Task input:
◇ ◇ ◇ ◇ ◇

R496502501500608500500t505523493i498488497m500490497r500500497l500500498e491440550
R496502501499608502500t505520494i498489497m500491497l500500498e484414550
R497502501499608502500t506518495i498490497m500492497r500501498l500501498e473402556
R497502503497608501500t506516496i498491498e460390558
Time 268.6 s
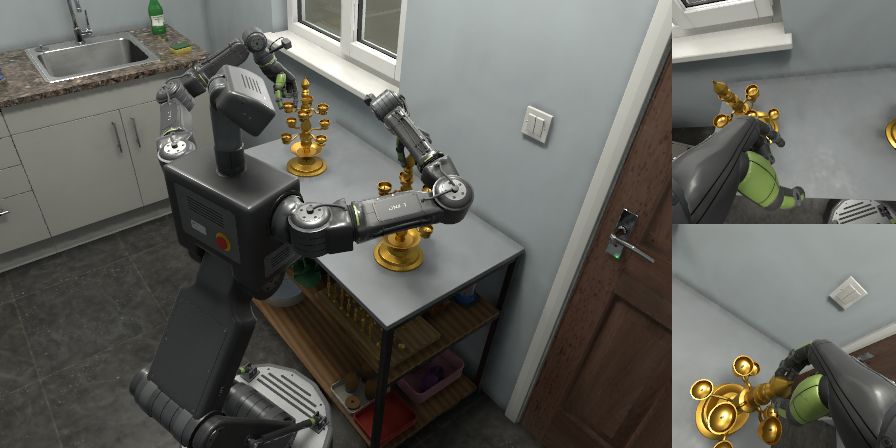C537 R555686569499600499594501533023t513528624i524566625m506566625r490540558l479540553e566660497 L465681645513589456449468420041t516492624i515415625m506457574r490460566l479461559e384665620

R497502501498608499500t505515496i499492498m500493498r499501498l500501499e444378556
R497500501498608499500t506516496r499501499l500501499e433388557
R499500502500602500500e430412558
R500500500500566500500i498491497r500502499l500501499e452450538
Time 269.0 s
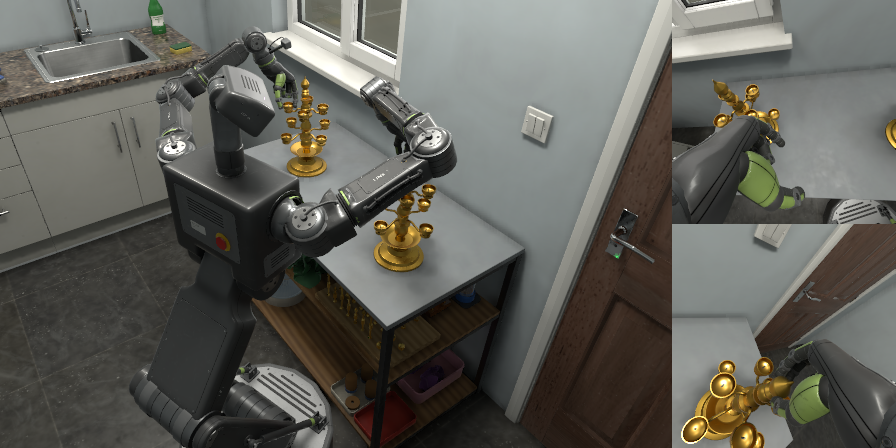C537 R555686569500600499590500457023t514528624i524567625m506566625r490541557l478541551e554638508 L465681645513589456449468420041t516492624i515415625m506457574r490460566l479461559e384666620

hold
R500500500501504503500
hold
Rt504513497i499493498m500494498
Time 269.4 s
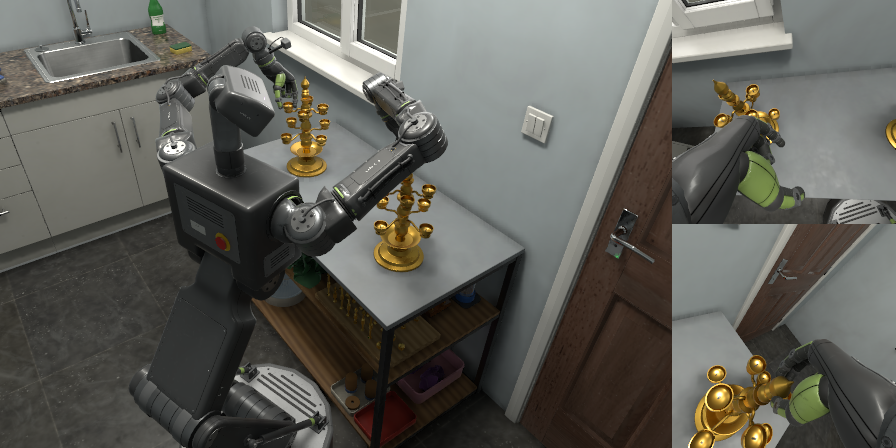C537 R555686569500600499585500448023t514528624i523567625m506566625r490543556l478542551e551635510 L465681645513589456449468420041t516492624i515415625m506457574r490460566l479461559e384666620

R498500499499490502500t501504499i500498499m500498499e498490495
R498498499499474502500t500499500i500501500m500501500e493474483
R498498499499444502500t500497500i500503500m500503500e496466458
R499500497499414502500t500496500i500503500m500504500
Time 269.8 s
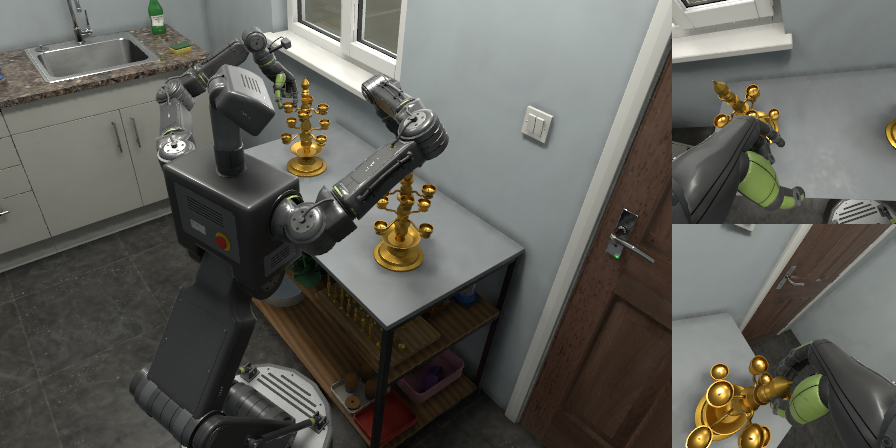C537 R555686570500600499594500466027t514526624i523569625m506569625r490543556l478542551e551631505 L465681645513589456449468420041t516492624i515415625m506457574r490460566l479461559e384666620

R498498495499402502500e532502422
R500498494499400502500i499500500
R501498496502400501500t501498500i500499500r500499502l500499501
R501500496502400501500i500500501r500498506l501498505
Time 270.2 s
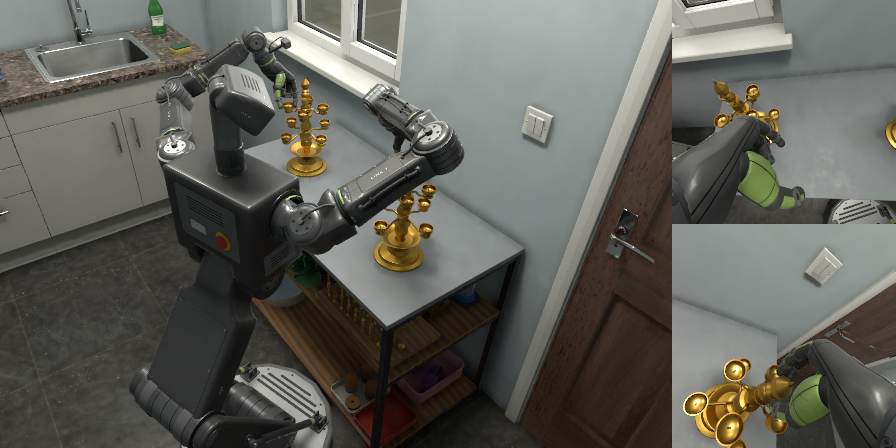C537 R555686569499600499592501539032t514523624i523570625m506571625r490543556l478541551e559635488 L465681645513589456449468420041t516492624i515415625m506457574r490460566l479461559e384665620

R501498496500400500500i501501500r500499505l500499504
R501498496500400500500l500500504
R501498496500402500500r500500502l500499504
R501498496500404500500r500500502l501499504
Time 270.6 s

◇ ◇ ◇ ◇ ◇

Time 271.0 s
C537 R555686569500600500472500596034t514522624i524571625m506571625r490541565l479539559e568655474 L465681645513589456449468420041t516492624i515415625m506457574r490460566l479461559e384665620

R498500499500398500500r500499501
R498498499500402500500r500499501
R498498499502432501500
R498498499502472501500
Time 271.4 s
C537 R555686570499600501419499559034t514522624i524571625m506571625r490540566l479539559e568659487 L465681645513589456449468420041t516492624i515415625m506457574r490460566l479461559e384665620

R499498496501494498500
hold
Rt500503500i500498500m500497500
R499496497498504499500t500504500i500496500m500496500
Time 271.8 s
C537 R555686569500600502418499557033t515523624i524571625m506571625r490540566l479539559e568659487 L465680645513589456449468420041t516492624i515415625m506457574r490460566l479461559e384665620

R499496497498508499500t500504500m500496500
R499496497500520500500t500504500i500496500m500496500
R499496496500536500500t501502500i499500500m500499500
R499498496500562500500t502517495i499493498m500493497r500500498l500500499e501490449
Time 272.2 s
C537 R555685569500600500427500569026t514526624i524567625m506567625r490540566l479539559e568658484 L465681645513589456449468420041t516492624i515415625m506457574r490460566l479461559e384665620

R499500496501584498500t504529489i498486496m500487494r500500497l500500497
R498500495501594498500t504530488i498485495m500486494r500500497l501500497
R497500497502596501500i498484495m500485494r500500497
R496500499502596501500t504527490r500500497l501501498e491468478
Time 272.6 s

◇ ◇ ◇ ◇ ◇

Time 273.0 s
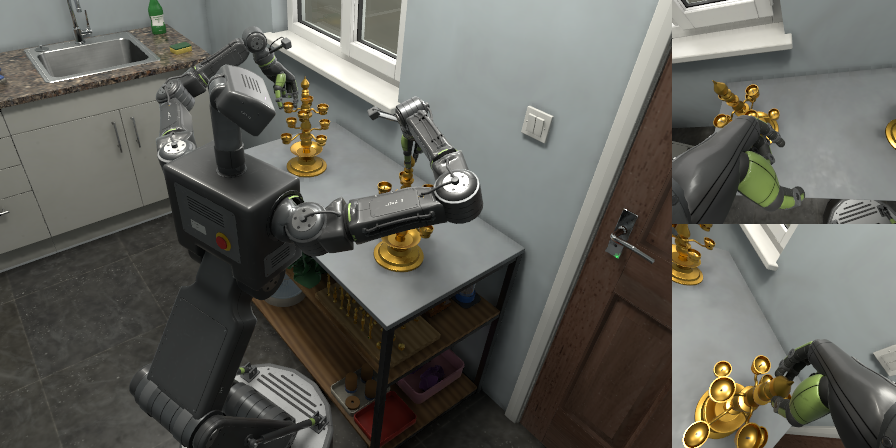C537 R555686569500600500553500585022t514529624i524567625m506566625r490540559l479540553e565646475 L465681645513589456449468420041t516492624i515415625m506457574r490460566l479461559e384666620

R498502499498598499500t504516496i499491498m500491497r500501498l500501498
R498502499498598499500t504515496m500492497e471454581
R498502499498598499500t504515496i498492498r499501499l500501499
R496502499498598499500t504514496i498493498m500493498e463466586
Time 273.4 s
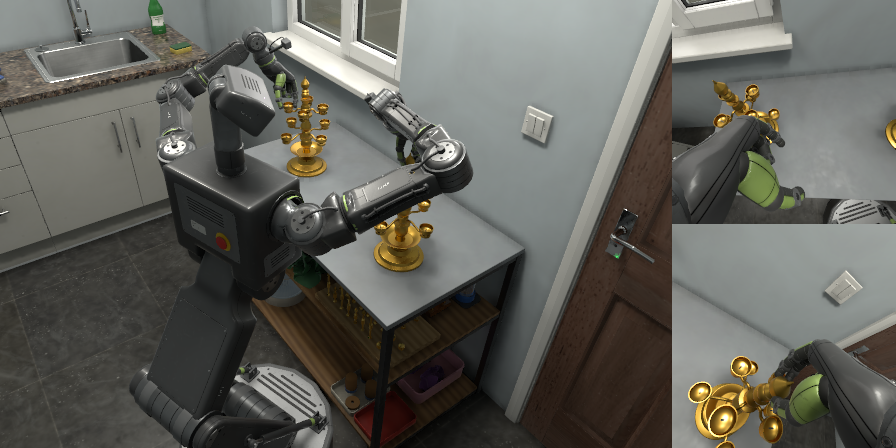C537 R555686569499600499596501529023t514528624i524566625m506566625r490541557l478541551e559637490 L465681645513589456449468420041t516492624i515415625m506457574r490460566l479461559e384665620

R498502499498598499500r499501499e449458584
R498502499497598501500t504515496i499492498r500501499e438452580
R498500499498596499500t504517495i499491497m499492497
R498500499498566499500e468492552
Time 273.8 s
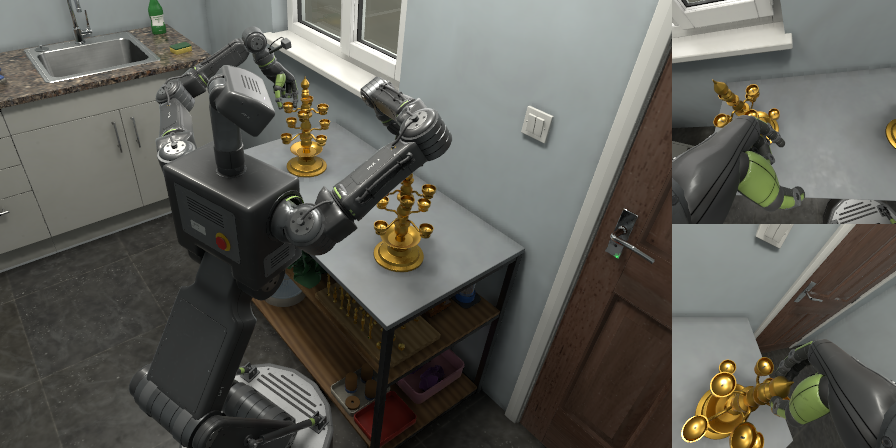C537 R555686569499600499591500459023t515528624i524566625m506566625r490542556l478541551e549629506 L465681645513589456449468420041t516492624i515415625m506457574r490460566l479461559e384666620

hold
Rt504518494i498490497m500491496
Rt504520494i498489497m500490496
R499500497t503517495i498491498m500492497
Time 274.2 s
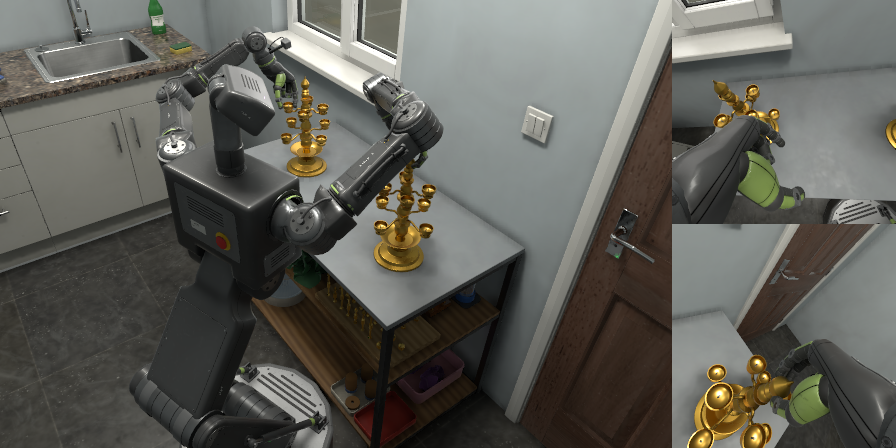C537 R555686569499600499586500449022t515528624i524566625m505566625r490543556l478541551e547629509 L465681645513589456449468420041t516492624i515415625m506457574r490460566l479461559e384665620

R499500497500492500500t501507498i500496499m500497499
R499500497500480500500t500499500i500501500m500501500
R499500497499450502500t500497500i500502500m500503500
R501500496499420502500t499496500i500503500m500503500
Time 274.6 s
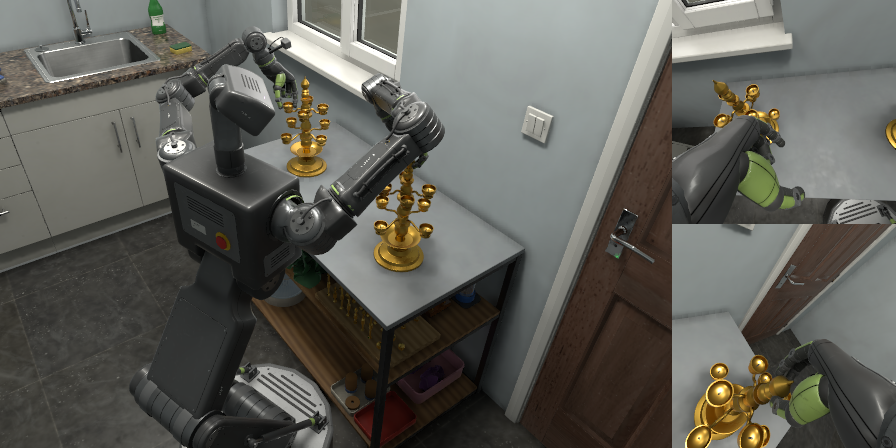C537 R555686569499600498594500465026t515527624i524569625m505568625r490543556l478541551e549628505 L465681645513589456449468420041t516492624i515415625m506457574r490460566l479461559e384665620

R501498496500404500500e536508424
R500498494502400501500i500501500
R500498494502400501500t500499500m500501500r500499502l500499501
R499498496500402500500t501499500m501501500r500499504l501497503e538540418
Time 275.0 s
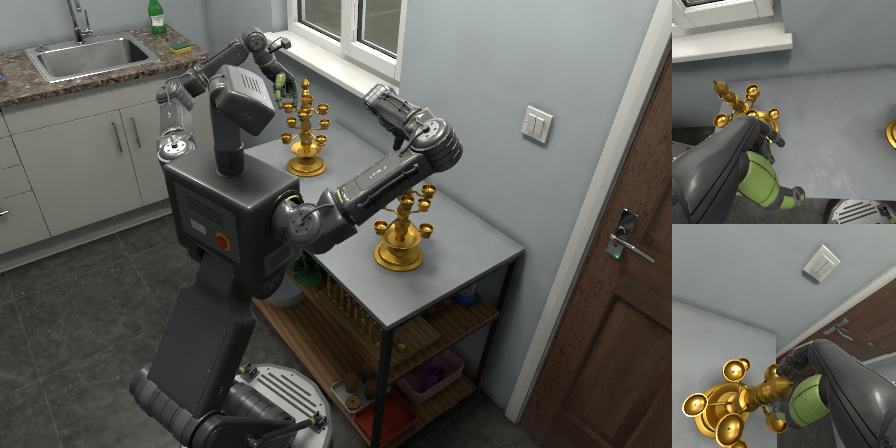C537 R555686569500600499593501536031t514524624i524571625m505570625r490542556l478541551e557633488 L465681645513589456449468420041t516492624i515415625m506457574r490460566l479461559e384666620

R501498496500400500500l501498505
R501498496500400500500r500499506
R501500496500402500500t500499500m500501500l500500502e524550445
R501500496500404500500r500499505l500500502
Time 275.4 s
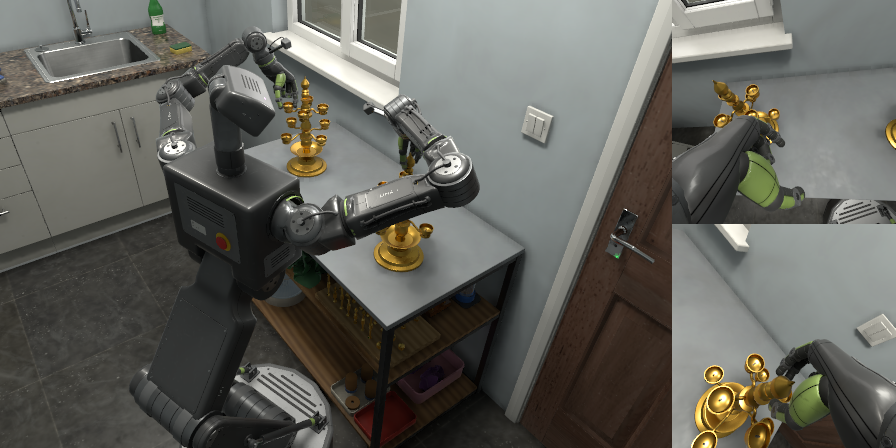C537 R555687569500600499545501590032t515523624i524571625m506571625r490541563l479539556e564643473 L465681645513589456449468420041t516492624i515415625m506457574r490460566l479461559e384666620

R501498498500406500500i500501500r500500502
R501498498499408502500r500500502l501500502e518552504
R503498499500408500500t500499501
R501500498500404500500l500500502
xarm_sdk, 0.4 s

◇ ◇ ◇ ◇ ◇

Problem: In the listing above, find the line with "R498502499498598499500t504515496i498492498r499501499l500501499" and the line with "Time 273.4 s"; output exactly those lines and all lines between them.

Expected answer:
R498502499498598499500t504515496i498492498r499501499l500501499
R496502499498598499500t504514496i498493498m500493498e463466586
Time 273.4 s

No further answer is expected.